Париж. По радио – в утреннем прямом эфире – балдежный диалог со слушателями. Ведущему все время кто-то звонит. Наконец раздается еще один звонок: женщина начинает что-то говорить по-русски (может быть, с небольшим неуклюжим вкраплением французских слов). Никто ничего почти не понимает. Она же явно сообщает что-то очень важное!.. Но вот дозванивается еще кто-то и переводит все то, что она сообщала. Интрига!
Париж. К отцу приезжают две дочери – 12-и и 24-х лет. Две красивые, умные, самостоятельные и обожающие отца. Девочки эти от второго брака. Так случается, что в один вечер в одной компании оказывается и он, и девочки, и его первая жена, от которой у него есть сын (брат этих девочек, с которым они очень дружат).
Ресторан «Будебар». Без всякой задней мысли он общается со своей бывшей женой, девочки же ужасно напряжены, а младшая просто «перевернута». Наконец ревность достигает такого накала, что младшая начинает плакать…
А бывшая жена между тем, видя все и понимая всю ситуацию, постепенно надирается…
«Государство – ограниченная местностью и овеществленная религия»!!!
Федор Иванович Тютчев
Там, где нет достоинства, не может быть и стыда.
По сути «реформаторы» – те же большевики.
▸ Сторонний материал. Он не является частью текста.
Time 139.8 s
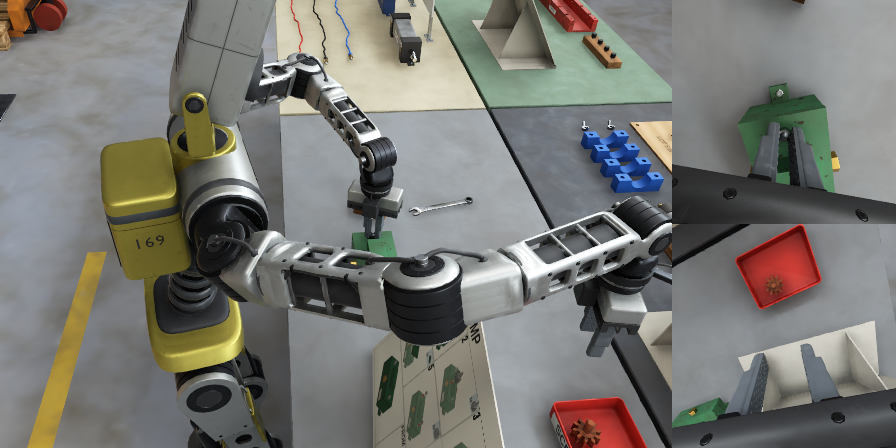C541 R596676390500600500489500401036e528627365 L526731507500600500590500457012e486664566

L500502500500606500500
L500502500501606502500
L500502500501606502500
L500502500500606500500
Они точно так же стали ломать все, что было до них. Они совершенно лишены исторической памяти и корневого, органического ощущения своей связи с теми, кем они должны руководить и для кого они будто бы и затевали эти реформы.
Самое главное, что они пытаются построить страну, общество без Бога. Это и есть самая главная ошибка. Ничего они не чувствуют в своей стране. Боятся ее и надеются что-то сделать, не прикасаясь к тем людям, для которых они как бы должны жить.